Single, meaningful change. Bold enough to make a difference. True to the hypothesis.

### Traffic Allocation

| Approach | Split | When to Use |
|----------|-------|-------------|
| Standard | 50/50 | Default for A/B |
| Conservative | 90/10, 80/20 | Limit risk of bad variant |
| Ramping | Start small, increase | Technical risk mitigation |

### Implementation

- **Client-Side**: JavaScript modifies page after load. Quick to implement, can cause flicker. Tools: PostHog, Optimizely, VWO.
- **Server-Side**: Variant determined before render. No flicker, requires dev work. Tools: PostHog, LaunchDarkly, Split.

### Pre-Launch Checklist

- [ ] Hypothesis documented
- [ ] Primary metric defined
- [ ] Sample size calculated
- [ ] Variants implemented correctly
- [ ] Tracking verified
- [ ] QA completed on all variants

### Analyzing Results

- 95% confidence = p-value < 0.05 (means <5% chance result is random)
- Check: sample size reached, statistical significance, effect size meaningful, secondary metrics consistent, guardrail concerns, segment differences

| Result | Conclusion |
|--------|------------|
| Significant winner | Implement variant |
| Significant loser | Keep control, learn why |
| No significant difference | Need more traffic or bolder test |
| Mixed signals | Dig deeper, maybe segment |

**For templates**: See [references/test-templates.md](references/test-templates.md)

## Examples

### Example 1: SaaS Pricing Page CTA Test

**User prompt:** "We have a project management tool called TaskFlow. Our pricing page gets 8,000 visitors/month with a 3.2% plan selection rate. We want to test whether changing the CTA from 'Get Started' to 'Start Free Trial — No Credit Card' increases conversions."

The agent will:
- Formulate a hypothesis: "Because visitors may hesitate at a commitment-sounding CTA, we believe adding 'Free Trial — No Credit Card' will increase plan selection rate by 15%+ for new visitors."
- Calculate sample size: ~12,000/variant at 95% confidence for a 15% relative lift on 3.2% baseline, estimating ~6-week runtime at current traffic.
- Define metrics: primary (plan selection rate), secondary (time on pricing page, plan distribution), guardrail (support tickets, trial-to-paid rate).
- Provide a pre-launch checklist and recommend 50/50 split with PostHog or similar tool.

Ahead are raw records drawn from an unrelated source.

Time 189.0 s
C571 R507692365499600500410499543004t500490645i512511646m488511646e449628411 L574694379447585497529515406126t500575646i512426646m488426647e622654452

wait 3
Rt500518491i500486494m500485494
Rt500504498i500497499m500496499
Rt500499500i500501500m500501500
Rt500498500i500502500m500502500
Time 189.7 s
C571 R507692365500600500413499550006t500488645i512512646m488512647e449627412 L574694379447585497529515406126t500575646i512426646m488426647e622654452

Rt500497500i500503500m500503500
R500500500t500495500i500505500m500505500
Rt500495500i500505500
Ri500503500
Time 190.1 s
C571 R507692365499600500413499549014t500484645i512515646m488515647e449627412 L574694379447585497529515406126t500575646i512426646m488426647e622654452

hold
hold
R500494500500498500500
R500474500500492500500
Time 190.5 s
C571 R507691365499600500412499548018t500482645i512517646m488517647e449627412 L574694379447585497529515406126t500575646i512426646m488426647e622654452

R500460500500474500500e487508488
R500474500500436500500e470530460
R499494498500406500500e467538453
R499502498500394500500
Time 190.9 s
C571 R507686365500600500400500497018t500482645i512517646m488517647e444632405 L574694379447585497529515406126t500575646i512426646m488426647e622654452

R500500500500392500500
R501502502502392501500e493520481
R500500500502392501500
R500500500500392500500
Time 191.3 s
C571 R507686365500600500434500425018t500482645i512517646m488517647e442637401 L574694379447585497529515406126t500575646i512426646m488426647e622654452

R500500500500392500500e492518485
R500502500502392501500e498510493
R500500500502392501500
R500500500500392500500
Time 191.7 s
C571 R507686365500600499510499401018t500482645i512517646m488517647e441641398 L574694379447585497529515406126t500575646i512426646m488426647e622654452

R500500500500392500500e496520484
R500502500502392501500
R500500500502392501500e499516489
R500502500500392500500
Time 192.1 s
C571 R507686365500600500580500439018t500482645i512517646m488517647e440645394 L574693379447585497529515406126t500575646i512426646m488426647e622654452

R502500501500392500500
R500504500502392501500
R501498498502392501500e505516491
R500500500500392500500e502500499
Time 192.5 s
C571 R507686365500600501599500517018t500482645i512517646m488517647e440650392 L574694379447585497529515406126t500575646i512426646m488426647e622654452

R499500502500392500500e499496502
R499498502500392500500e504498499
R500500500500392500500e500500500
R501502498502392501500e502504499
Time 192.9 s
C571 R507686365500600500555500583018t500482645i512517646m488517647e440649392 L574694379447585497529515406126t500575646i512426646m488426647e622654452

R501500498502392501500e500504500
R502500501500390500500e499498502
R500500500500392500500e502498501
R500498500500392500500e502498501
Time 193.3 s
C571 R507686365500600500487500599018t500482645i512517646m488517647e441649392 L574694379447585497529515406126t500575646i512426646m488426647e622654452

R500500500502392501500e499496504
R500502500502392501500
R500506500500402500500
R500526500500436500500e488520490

### Example 2: E-commerce Product Page Headline Test

**User prompt:** "Our Shopify store sells organic skincare. The hero section on our bestseller page says 'Natural Skincare That Works.' We're getting a 1.8% add-to-cart rate from 15,000 monthly visitors. Should we test a more specific headline?"

The agent will:
- Recommend a stronger hypothesis using specificity: "Because the current headline is generic and doesn't communicate a unique benefit, we believe 'Clear Skin in 14 Days — Or Your Money Back' will increase add-to-cart rate by 20%+."
- Calculate required sample size (~39,000/variant for 20% lift on 1.8% baseline), noting this will take approximately 5 weeks.
- Suggest A/B test with client-side implementation, warn about flicker on Shopify, and recommend a split URL approach as an alternative.
- Outline guardrail metrics: bounce rate, return rate, customer complaints.

## Guidelines

- **Never stop a test early** based on preliminary results. The peeking problem leads to false positives. Pre-commit to sample size.
- **Don't test too small a change** — if the effect is undetectable at your traffic level, you'll waste weeks for an inconclusive result.
- **Don't cherry-pick segments** after the fact to find a "winner." Pre-register segments you plan to analyze.
- **Document every test** with hypothesis, variants (with screenshots), results, and learnings — even failed tests.
- **Avoid changing things mid-test** — adding traffic sources, modifying variants, or adjusting allocation invalidates results.
- **Always QA both variants** across browsers and devices before launch.
- **Consider external factors** — seasonality, promotions, or product changes can contaminate results. Document anything unusual during the test period.